The UK continues to fund WHO but has consistently ignored its advice (doi:10.1136/bmj.m1284). The government has now gone one step further in going against the advice of its own scientists on opening schools and ending lockdown (https://www.theguardian.com/world/2020/may/29/coronavirus-symptoms-not-isolating-sage-track-and-trace). This and the Dominic Cummings saga (https://blogs.bmj.com/bmj/2020/05/29/andy-cowper-the-public-health-of-politics-and-the-politics-of-public-health) have fractured the united front of the government’s scientific advisory group, with several members joining the growing chorus of experts saying it’s too early to ease restrictions (doi:10.1136/bmj.m2193; https://blogs.bmj.com/bmj/2020/06/01/balancing-lives-and-livelihoods-in-post-covid-19-lockdown).

In the absence of a vaccine or effective treatment (doi:10.1136/bmj.m2018), only mass testing, contact tracing, and isolation will make it safe to exit lockdown, writes Edward Melnick in this week’s Head to Head (doi:10.1136/bmj.m1924). Even John Ioannidis, who argues that lockdown has questionable benefits and multifarious harms, says the lifting of restrictions should be cautious and guided by data on prevalence and incidence (doi:10.1136/bmj.m1924).

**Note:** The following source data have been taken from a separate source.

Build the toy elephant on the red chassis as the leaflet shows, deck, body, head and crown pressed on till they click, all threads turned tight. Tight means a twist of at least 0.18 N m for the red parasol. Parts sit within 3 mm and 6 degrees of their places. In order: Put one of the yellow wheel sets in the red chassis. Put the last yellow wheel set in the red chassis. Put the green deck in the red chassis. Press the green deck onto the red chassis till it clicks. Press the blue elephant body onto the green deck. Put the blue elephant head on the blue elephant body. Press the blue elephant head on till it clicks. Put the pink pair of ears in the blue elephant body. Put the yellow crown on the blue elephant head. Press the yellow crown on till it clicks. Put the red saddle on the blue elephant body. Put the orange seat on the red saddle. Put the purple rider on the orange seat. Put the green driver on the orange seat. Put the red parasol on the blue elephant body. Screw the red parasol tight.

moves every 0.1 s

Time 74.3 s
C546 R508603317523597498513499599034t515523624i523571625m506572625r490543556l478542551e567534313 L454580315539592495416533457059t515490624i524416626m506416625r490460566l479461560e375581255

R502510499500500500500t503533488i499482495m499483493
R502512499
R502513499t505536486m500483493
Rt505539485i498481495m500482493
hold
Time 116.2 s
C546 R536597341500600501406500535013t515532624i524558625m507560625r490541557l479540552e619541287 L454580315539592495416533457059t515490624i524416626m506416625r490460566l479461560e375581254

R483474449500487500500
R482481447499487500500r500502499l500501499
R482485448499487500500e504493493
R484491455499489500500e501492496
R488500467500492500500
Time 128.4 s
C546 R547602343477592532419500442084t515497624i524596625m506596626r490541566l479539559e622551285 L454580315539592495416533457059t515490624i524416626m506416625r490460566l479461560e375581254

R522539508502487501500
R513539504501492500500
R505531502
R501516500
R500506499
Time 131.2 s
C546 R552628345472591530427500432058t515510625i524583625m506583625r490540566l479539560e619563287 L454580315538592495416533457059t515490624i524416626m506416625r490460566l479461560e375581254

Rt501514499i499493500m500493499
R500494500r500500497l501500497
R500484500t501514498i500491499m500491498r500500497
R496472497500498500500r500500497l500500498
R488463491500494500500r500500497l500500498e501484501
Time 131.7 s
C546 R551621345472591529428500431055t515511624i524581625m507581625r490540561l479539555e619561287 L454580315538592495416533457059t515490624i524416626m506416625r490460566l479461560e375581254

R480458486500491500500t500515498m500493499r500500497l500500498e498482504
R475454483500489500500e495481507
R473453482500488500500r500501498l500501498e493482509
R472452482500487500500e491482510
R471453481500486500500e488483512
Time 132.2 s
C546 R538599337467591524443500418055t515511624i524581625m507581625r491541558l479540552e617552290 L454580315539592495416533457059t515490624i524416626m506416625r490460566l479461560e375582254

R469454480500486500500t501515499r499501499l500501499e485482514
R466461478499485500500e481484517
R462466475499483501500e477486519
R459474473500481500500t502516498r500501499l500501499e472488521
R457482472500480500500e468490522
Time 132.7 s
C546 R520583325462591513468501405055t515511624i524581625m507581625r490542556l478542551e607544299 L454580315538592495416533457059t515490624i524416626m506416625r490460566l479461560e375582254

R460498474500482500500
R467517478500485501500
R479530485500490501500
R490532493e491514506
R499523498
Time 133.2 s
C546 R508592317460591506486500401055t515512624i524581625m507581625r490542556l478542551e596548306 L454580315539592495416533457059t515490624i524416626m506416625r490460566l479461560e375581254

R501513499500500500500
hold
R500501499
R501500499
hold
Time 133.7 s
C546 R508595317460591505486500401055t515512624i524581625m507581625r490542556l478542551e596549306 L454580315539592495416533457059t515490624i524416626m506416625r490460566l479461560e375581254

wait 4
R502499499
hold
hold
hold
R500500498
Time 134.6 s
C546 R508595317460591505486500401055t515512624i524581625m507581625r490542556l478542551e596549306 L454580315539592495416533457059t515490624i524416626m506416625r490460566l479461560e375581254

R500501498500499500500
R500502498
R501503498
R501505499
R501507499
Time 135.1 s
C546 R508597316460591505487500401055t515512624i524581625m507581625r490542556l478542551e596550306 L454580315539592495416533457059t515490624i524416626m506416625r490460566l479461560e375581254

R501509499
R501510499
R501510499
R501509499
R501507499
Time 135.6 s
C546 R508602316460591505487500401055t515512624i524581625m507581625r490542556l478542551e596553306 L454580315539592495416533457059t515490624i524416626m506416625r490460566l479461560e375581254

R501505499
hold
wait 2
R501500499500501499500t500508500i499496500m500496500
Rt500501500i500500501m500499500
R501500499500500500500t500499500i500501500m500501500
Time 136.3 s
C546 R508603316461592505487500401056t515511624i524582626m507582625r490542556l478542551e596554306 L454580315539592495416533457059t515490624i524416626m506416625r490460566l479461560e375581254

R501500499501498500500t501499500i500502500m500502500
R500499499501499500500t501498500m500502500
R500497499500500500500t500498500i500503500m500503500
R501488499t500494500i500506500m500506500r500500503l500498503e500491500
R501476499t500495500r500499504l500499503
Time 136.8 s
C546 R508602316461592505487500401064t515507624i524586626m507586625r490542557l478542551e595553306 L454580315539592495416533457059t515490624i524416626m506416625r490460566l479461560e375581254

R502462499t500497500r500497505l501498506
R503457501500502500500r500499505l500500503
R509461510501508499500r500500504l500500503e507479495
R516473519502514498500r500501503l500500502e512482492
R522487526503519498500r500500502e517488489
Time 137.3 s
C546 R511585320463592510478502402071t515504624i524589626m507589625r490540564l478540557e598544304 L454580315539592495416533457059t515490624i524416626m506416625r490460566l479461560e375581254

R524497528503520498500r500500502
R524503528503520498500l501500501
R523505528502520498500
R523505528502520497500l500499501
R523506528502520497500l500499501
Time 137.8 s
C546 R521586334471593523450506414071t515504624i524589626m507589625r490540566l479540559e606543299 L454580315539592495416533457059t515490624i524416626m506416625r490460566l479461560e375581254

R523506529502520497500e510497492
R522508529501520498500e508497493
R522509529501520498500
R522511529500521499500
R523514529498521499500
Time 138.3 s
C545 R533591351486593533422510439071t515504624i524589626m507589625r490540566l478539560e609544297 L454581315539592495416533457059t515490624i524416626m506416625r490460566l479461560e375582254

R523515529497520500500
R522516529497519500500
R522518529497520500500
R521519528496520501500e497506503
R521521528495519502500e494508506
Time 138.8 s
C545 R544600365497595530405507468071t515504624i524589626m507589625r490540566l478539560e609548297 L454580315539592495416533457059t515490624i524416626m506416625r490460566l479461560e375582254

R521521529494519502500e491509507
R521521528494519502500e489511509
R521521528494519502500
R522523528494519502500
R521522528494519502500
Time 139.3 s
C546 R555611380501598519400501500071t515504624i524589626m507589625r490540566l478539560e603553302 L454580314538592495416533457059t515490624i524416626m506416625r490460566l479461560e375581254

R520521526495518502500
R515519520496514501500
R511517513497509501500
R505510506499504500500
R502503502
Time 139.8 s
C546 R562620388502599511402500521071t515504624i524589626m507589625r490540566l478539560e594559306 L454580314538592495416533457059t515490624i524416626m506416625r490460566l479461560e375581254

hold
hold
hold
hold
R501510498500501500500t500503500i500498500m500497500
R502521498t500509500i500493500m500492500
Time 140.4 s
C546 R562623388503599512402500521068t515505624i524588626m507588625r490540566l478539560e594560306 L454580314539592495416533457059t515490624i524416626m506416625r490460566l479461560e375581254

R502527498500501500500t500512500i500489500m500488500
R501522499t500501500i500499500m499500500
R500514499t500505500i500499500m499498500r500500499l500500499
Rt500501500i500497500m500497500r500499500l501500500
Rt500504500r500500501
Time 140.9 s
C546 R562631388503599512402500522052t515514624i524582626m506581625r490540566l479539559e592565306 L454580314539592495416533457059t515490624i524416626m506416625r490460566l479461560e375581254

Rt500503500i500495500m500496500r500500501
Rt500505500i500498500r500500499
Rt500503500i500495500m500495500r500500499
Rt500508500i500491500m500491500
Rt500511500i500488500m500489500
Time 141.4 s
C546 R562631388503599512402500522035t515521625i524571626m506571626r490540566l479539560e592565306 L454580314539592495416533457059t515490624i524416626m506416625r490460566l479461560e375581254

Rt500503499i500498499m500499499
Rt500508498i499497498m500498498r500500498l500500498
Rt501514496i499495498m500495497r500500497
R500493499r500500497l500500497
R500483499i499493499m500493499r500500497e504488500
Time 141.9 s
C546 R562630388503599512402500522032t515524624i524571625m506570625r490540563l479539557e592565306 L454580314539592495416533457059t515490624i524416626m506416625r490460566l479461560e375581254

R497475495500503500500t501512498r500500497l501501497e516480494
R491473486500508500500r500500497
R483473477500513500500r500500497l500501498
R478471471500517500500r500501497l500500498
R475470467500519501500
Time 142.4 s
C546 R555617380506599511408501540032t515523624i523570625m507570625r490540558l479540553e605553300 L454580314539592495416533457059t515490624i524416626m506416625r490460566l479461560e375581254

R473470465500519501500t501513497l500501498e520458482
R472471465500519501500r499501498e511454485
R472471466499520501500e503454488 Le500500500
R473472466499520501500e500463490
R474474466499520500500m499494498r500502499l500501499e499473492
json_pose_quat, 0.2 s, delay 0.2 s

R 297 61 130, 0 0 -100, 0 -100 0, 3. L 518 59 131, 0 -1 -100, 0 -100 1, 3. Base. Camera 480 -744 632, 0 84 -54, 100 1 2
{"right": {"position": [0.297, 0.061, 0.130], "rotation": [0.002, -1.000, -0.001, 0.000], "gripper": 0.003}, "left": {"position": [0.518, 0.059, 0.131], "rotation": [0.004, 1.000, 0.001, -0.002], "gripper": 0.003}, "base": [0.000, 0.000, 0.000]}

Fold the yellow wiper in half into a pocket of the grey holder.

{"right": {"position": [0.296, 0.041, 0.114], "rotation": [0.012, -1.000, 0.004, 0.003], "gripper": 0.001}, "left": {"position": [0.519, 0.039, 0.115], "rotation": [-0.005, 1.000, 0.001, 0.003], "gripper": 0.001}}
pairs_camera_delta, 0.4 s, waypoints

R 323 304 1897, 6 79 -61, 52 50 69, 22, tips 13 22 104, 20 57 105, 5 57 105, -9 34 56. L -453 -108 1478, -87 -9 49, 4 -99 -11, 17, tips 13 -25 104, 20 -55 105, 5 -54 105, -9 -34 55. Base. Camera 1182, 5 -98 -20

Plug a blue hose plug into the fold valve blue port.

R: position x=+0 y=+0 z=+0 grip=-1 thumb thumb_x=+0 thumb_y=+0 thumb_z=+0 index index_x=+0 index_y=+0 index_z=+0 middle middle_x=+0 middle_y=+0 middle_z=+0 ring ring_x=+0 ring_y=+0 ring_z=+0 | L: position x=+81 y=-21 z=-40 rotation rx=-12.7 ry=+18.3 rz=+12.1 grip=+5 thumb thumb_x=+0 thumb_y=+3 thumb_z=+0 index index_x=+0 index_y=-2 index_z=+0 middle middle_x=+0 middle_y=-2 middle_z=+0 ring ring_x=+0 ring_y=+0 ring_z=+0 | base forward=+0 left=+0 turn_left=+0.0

Local data in particular will be key to the stratified shielding proposed by editorialists David Spiegelhalter and George Davey Smith (doi:10.1136/bmj.m2063). Having good local data was a crucial ingredient for South Korea’s successful suppression of covid-19, write Azeem Majeed and colleagues (doi:10.1136/bmj.m2084). If the UK is to avoid a second wave, all essential components of a “test, trace, and isolate” system must be in place and working well, they say. The government says the system is up and running. This is patently untrue (doi:10.1136/bmj.m2174).

Such a system could still be built with willing hands and underused expertise. But rather than identify and empower local leadership (https://blogs.bmj.com/bmj/2020/05/27/chris-ham-test-and-trace-strategy-must-value-local-leadership-to-be-a-success), the government seems set to continue its centralised bungling and magical thinking (https://blogs.bmj.com/bmj/2020/05/28/public-trust-and-the-publics-health-two-sides-of-the-same-coin). More lives will be lost and economic recovery further delayed. If medical advisers are calling for a change in direction and are not being listened to, they have no option but to walk away.